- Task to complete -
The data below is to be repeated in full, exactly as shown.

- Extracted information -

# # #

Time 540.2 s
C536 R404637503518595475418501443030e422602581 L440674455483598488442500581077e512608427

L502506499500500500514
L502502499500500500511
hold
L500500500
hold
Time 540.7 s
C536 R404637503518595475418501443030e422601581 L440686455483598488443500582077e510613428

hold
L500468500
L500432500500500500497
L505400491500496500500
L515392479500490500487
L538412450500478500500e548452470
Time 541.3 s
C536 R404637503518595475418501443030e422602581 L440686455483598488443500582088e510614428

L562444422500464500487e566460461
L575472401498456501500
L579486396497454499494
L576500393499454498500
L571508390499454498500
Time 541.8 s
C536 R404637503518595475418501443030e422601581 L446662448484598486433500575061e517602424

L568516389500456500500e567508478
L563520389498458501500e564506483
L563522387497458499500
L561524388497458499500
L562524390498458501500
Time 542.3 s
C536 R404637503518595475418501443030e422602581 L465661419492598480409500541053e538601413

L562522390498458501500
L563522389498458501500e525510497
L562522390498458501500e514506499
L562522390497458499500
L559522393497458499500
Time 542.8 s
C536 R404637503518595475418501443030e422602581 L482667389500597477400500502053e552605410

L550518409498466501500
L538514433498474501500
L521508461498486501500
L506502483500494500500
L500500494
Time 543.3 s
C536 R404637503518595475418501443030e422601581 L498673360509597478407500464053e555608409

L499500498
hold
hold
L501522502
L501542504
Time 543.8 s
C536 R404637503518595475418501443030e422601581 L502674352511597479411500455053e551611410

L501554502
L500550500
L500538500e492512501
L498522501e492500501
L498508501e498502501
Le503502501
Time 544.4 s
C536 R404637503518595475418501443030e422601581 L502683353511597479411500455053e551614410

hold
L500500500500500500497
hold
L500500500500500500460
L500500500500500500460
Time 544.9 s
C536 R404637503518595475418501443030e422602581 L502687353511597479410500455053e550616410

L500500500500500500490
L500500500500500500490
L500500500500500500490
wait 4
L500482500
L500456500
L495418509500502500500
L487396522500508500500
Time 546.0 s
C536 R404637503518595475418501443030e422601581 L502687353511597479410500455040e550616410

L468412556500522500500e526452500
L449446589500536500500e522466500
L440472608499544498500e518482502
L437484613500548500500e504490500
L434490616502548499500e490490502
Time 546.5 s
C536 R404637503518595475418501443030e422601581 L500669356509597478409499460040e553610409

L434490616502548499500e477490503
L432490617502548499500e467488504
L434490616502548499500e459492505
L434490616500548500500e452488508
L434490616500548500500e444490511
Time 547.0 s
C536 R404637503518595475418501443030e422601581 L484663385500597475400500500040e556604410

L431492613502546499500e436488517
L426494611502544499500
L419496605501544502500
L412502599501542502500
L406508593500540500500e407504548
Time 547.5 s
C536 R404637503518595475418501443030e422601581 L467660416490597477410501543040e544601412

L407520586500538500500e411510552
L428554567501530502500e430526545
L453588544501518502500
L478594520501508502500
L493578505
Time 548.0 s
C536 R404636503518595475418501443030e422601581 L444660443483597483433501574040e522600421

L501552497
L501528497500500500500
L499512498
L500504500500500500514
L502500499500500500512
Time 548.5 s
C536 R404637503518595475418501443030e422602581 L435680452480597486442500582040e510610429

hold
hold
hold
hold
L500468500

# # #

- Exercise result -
Time 540.2 s
C536 R404637503518595475418501443030e422602581 L440674455483598488442500581077e512608427

L502506499500500500514
L502502499500500500511
hold
L500500500
hold
Time 540.7 s
C536 R404637503518595475418501443030e422601581 L440686455483598488443500582077e510613428

hold
L500468500
L500432500500500500497
L505400491500496500500
L515392479500490500487
L538412450500478500500e548452470
Time 541.3 s
C536 R404637503518595475418501443030e422602581 L440686455483598488443500582088e510614428

L562444422500464500487e566460461
L575472401498456501500
L579486396497454499494
L576500393499454498500
L571508390499454498500
Time 541.8 s
C536 R404637503518595475418501443030e422601581 L446662448484598486433500575061e517602424

L568516389500456500500e567508478
L563520389498458501500e564506483
L563522387497458499500
L561524388497458499500
L562524390498458501500
Time 542.3 s
C536 R404637503518595475418501443030e422602581 L465661419492598480409500541053e538601413

L562522390498458501500
L563522389498458501500e525510497
L562522390498458501500e514506499
L562522390497458499500
L559522393497458499500
Time 542.8 s
C536 R404637503518595475418501443030e422602581 L482667389500597477400500502053e552605410

L550518409498466501500
L538514433498474501500
L521508461498486501500
L506502483500494500500
L500500494
Time 543.3 s
C536 R404637503518595475418501443030e422601581 L498673360509597478407500464053e555608409

L499500498
hold
hold
L501522502
L501542504
Time 543.8 s
C536 R404637503518595475418501443030e422601581 L502674352511597479411500455053e551611410

L501554502
L500550500
L500538500e492512501
L498522501e492500501
L498508501e498502501
Le503502501
Time 544.4 s
C536 R404637503518595475418501443030e422601581 L502683353511597479411500455053e551614410

hold
L500500500500500500497
hold
L500500500500500500460
L500500500500500500460
Time 544.9 s
C536 R404637503518595475418501443030e422602581 L502687353511597479410500455053e550616410

L500500500500500500490
L500500500500500500490
L500500500500500500490
wait 4
L500482500
L500456500
L495418509500502500500
L487396522500508500500
Time 546.0 s
C536 R404637503518595475418501443030e422601581 L502687353511597479410500455040e550616410

L468412556500522500500e526452500
L449446589500536500500e522466500
L440472608499544498500e518482502
L437484613500548500500e504490500
L434490616502548499500e490490502
Time 546.5 s
C536 R404637503518595475418501443030e422601581 L500669356509597478409499460040e553610409

L434490616502548499500e477490503
L432490617502548499500e467488504
L434490616502548499500e459492505
L434490616500548500500e452488508
L434490616500548500500e444490511
Time 547.0 s
C536 R404637503518595475418501443030e422601581 L484663385500597475400500500040e556604410

L431492613502546499500e436488517
L426494611502544499500
L419496605501544502500
L412502599501542502500
L406508593500540500500e407504548
Time 547.5 s
C536 R404637503518595475418501443030e422601581 L467660416490597477410501543040e544601412

L407520586500538500500e411510552
L428554567501530502500e430526545
L453588544501518502500
L478594520501508502500
L493578505
Time 548.0 s
C536 R404636503518595475418501443030e422601581 L444660443483597483433501574040e522600421

L501552497
L501528497500500500500
L499512498
L500504500500500500514
L502500499500500500512
Time 548.5 s
C536 R404637503518595475418501443030e422602581 L435680452480597486442500582040e510610429

hold
hold
hold
hold
L500468500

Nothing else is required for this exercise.